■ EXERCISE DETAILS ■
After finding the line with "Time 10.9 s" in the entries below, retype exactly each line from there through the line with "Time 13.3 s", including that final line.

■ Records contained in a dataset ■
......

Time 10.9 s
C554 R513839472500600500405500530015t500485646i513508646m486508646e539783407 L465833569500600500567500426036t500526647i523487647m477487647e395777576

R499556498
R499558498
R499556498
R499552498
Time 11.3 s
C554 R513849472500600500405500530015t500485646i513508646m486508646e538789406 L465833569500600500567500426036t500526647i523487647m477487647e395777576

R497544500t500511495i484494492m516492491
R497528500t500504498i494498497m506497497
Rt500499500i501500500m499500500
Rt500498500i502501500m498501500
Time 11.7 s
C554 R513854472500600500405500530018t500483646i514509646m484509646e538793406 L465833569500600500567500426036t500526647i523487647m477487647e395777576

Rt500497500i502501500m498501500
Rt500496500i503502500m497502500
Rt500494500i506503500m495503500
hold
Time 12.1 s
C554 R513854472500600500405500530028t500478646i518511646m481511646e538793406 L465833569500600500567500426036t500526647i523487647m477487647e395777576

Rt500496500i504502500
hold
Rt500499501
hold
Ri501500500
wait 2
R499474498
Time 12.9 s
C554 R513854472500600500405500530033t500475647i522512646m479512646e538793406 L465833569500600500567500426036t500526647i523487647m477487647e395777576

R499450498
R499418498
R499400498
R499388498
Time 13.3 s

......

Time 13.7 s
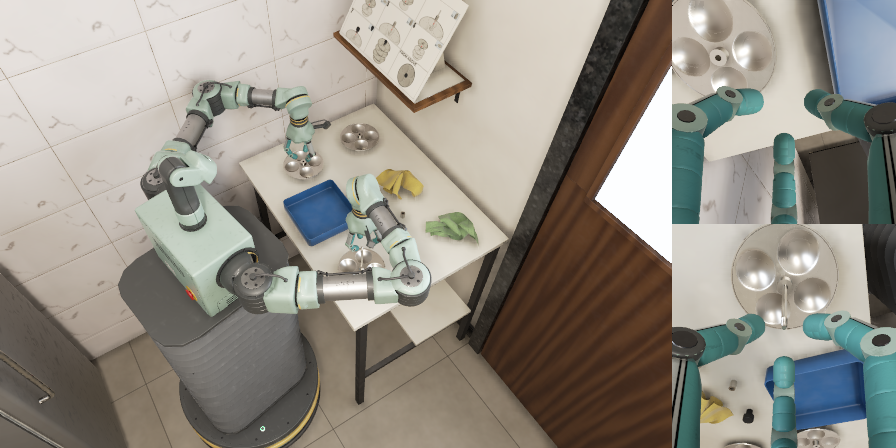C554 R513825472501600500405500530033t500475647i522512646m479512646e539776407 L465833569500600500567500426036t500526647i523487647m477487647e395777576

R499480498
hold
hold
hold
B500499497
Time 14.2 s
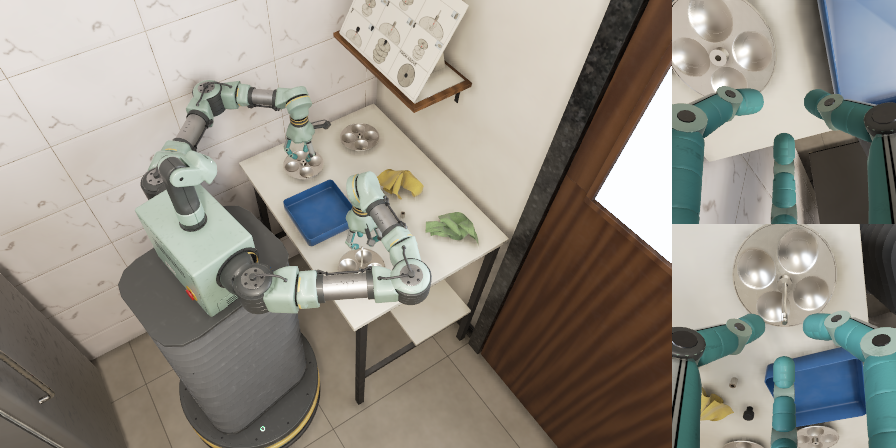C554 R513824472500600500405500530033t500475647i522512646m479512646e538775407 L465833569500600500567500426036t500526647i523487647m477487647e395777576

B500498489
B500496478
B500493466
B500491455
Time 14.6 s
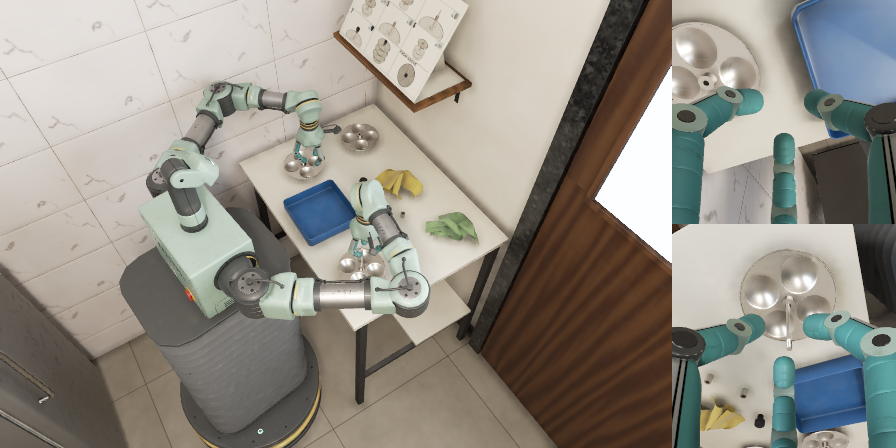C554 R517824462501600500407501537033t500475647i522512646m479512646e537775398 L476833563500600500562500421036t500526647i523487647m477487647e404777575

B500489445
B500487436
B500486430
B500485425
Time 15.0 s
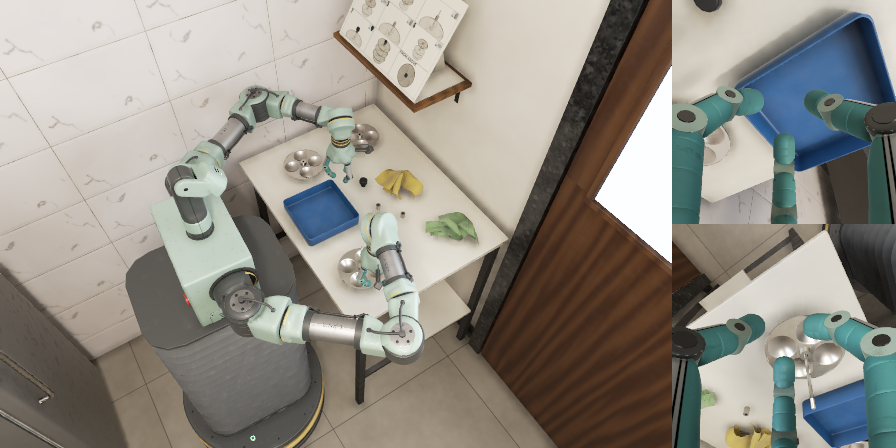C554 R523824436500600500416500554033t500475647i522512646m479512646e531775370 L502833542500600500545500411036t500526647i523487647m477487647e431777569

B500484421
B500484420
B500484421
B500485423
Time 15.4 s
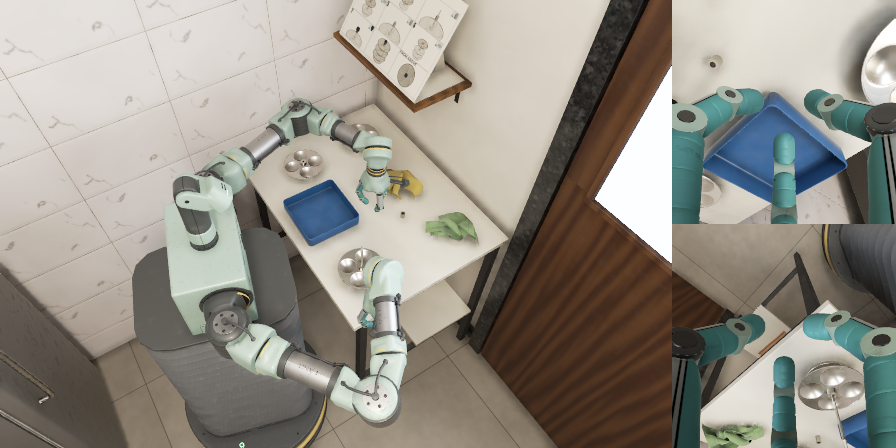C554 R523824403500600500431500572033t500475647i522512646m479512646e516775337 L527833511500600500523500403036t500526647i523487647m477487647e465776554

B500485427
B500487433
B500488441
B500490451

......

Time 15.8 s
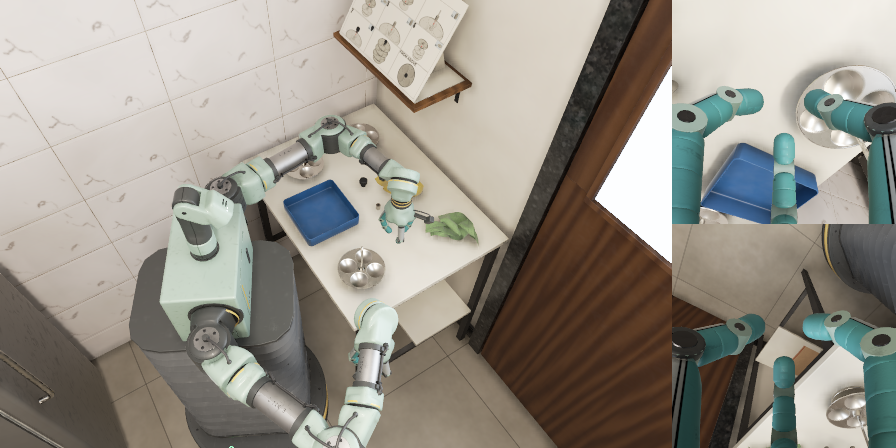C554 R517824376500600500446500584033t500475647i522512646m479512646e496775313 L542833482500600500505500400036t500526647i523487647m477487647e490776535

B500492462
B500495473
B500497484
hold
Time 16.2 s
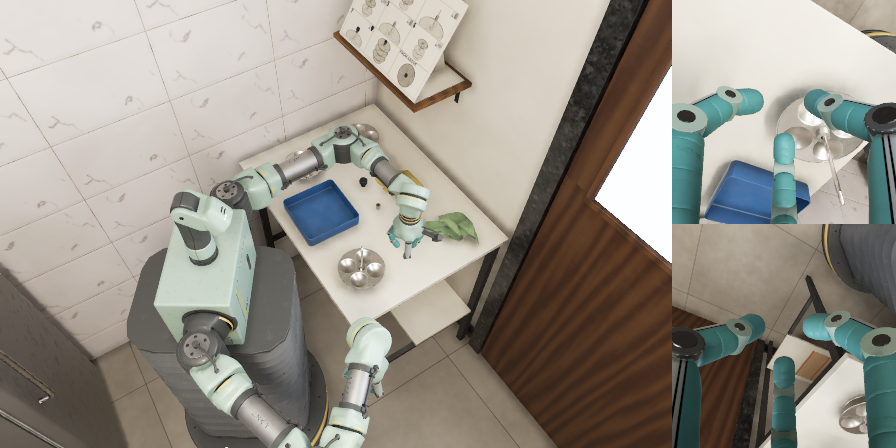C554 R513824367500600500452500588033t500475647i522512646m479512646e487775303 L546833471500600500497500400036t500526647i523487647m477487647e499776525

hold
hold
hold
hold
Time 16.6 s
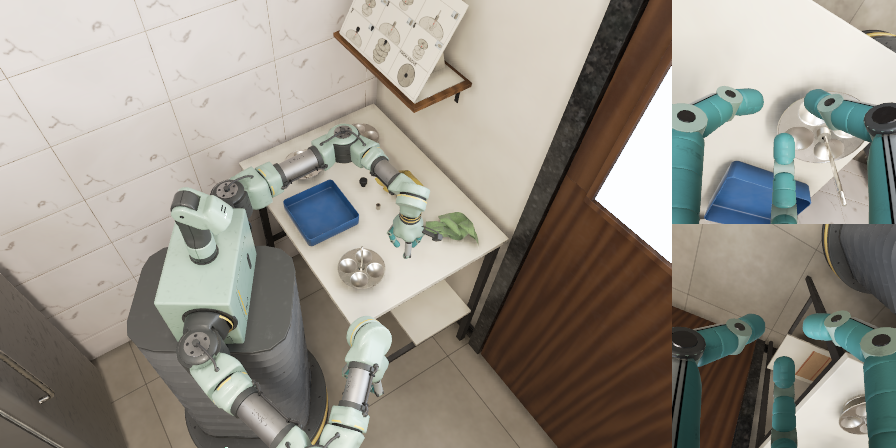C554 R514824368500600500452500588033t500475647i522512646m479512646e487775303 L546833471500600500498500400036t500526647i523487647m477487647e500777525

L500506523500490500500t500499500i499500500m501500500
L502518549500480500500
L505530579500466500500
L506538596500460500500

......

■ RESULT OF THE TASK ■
Time 10.9 s
C554 R513839472500600500405500530015t500485646i513508646m486508646e539783407 L465833569500600500567500426036t500526647i523487647m477487647e395777576

R499556498
R499558498
R499556498
R499552498
Time 11.3 s
C554 R513849472500600500405500530015t500485646i513508646m486508646e538789406 L465833569500600500567500426036t500526647i523487647m477487647e395777576

R497544500t500511495i484494492m516492491
R497528500t500504498i494498497m506497497
Rt500499500i501500500m499500500
Rt500498500i502501500m498501500
Time 11.7 s
C554 R513854472500600500405500530018t500483646i514509646m484509646e538793406 L465833569500600500567500426036t500526647i523487647m477487647e395777576

Rt500497500i502501500m498501500
Rt500496500i503502500m497502500
Rt500494500i506503500m495503500
hold
Time 12.1 s
C554 R513854472500600500405500530028t500478646i518511646m481511646e538793406 L465833569500600500567500426036t500526647i523487647m477487647e395777576

Rt500496500i504502500
hold
Rt500499501
hold
Ri501500500
wait 2
R499474498
Time 12.9 s
C554 R513854472500600500405500530033t500475647i522512646m479512646e538793406 L465833569500600500567500426036t500526647i523487647m477487647e395777576

R499450498
R499418498
R499400498
R499388498
Time 13.3 s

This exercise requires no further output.